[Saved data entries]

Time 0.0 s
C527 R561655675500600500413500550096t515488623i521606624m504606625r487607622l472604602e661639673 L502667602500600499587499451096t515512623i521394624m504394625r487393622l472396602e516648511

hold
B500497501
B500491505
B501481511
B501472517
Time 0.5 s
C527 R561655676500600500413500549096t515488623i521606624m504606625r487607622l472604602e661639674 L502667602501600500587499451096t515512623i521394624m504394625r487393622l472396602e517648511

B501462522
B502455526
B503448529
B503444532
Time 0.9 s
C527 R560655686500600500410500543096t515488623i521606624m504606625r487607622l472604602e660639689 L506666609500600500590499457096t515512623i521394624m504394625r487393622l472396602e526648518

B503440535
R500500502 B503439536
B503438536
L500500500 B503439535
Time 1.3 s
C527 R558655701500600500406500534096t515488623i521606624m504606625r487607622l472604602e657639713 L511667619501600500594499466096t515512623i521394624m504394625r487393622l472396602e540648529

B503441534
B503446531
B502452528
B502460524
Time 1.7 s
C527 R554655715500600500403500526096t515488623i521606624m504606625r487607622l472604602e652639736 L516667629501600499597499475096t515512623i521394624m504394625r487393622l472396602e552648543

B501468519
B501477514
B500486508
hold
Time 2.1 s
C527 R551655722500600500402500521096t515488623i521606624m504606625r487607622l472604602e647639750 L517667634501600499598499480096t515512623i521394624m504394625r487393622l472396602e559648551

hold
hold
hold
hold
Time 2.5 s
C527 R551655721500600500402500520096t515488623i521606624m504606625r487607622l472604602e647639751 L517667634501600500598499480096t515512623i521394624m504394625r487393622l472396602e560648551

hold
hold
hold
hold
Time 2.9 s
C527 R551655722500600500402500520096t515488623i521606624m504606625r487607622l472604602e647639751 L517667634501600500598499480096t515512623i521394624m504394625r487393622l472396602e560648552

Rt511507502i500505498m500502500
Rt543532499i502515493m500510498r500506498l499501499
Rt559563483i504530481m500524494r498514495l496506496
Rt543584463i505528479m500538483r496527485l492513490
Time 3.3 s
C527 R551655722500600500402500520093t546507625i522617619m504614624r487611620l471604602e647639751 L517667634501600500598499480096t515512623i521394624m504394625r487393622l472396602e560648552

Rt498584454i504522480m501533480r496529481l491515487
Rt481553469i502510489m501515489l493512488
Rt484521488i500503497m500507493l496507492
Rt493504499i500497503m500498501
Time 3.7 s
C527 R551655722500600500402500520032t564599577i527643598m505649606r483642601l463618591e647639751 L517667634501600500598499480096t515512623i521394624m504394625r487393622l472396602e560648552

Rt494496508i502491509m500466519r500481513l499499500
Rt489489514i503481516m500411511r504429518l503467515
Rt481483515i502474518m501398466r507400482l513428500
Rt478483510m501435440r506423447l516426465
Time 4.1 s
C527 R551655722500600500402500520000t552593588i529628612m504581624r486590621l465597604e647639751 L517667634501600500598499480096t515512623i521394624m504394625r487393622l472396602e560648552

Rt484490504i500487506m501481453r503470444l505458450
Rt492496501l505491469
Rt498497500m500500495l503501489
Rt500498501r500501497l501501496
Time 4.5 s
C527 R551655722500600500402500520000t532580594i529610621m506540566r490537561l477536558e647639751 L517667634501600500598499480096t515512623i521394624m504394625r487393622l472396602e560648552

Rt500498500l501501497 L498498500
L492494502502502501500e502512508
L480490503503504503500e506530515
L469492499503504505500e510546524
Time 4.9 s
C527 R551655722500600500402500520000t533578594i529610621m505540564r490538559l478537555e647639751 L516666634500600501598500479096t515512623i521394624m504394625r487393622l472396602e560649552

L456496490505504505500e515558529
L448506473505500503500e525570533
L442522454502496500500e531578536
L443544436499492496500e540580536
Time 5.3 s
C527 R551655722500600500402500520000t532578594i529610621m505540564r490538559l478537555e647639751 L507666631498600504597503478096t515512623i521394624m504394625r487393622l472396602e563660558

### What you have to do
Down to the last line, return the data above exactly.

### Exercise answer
Time 0.0 s
C527 R561655675500600500413500550096t515488623i521606624m504606625r487607622l472604602e661639673 L502667602500600499587499451096t515512623i521394624m504394625r487393622l472396602e516648511

hold
B500497501
B500491505
B501481511
B501472517
Time 0.5 s
C527 R561655676500600500413500549096t515488623i521606624m504606625r487607622l472604602e661639674 L502667602501600500587499451096t515512623i521394624m504394625r487393622l472396602e517648511

B501462522
B502455526
B503448529
B503444532
Time 0.9 s
C527 R560655686500600500410500543096t515488623i521606624m504606625r487607622l472604602e660639689 L506666609500600500590499457096t515512623i521394624m504394625r487393622l472396602e526648518

B503440535
R500500502 B503439536
B503438536
L500500500 B503439535
Time 1.3 s
C527 R558655701500600500406500534096t515488623i521606624m504606625r487607622l472604602e657639713 L511667619501600500594499466096t515512623i521394624m504394625r487393622l472396602e540648529

B503441534
B503446531
B502452528
B502460524
Time 1.7 s
C527 R554655715500600500403500526096t515488623i521606624m504606625r487607622l472604602e652639736 L516667629501600499597499475096t515512623i521394624m504394625r487393622l472396602e552648543

B501468519
B501477514
B500486508
hold
Time 2.1 s
C527 R551655722500600500402500521096t515488623i521606624m504606625r487607622l472604602e647639750 L517667634501600499598499480096t515512623i521394624m504394625r487393622l472396602e559648551

hold
hold
hold
hold
Time 2.5 s
C527 R551655721500600500402500520096t515488623i521606624m504606625r487607622l472604602e647639751 L517667634501600500598499480096t515512623i521394624m504394625r487393622l472396602e560648551

hold
hold
hold
hold
Time 2.9 s
C527 R551655722500600500402500520096t515488623i521606624m504606625r487607622l472604602e647639751 L517667634501600500598499480096t515512623i521394624m504394625r487393622l472396602e560648552

Rt511507502i500505498m500502500
Rt543532499i502515493m500510498r500506498l499501499
Rt559563483i504530481m500524494r498514495l496506496
Rt543584463i505528479m500538483r496527485l492513490
Time 3.3 s
C527 R551655722500600500402500520093t546507625i522617619m504614624r487611620l471604602e647639751 L517667634501600500598499480096t515512623i521394624m504394625r487393622l472396602e560648552

Rt498584454i504522480m501533480r496529481l491515487
Rt481553469i502510489m501515489l493512488
Rt484521488i500503497m500507493l496507492
Rt493504499i500497503m500498501
Time 3.7 s
C527 R551655722500600500402500520032t564599577i527643598m505649606r483642601l463618591e647639751 L517667634501600500598499480096t515512623i521394624m504394625r487393622l472396602e560648552

Rt494496508i502491509m500466519r500481513l499499500
Rt489489514i503481516m500411511r504429518l503467515
Rt481483515i502474518m501398466r507400482l513428500
Rt478483510m501435440r506423447l516426465
Time 4.1 s
C527 R551655722500600500402500520000t552593588i529628612m504581624r486590621l465597604e647639751 L517667634501600500598499480096t515512623i521394624m504394625r487393622l472396602e560648552

Rt484490504i500487506m501481453r503470444l505458450
Rt492496501l505491469
Rt498497500m500500495l503501489
Rt500498501r500501497l501501496
Time 4.5 s
C527 R551655722500600500402500520000t532580594i529610621m506540566r490537561l477536558e647639751 L517667634501600500598499480096t515512623i521394624m504394625r487393622l472396602e560648552

Rt500498500l501501497 L498498500
L492494502502502501500e502512508
L480490503503504503500e506530515
L469492499503504505500e510546524
Time 4.9 s
C527 R551655722500600500402500520000t533578594i529610621m505540564r490538559l478537555e647639751 L516666634500600501598500479096t515512623i521394624m504394625r487393622l472396602e560649552

L456496490505504505500e515558529
L448506473505500503500e525570533
L442522454502496500500e531578536
L443544436499492496500e540580536
Time 5.3 s
C527 R551655722500600500402500520000t532578594i529610621m505540564r490538559l478537555e647639751 L507666631498600504597503478096t515512623i521394624m504394625r487393622l472396602e563660558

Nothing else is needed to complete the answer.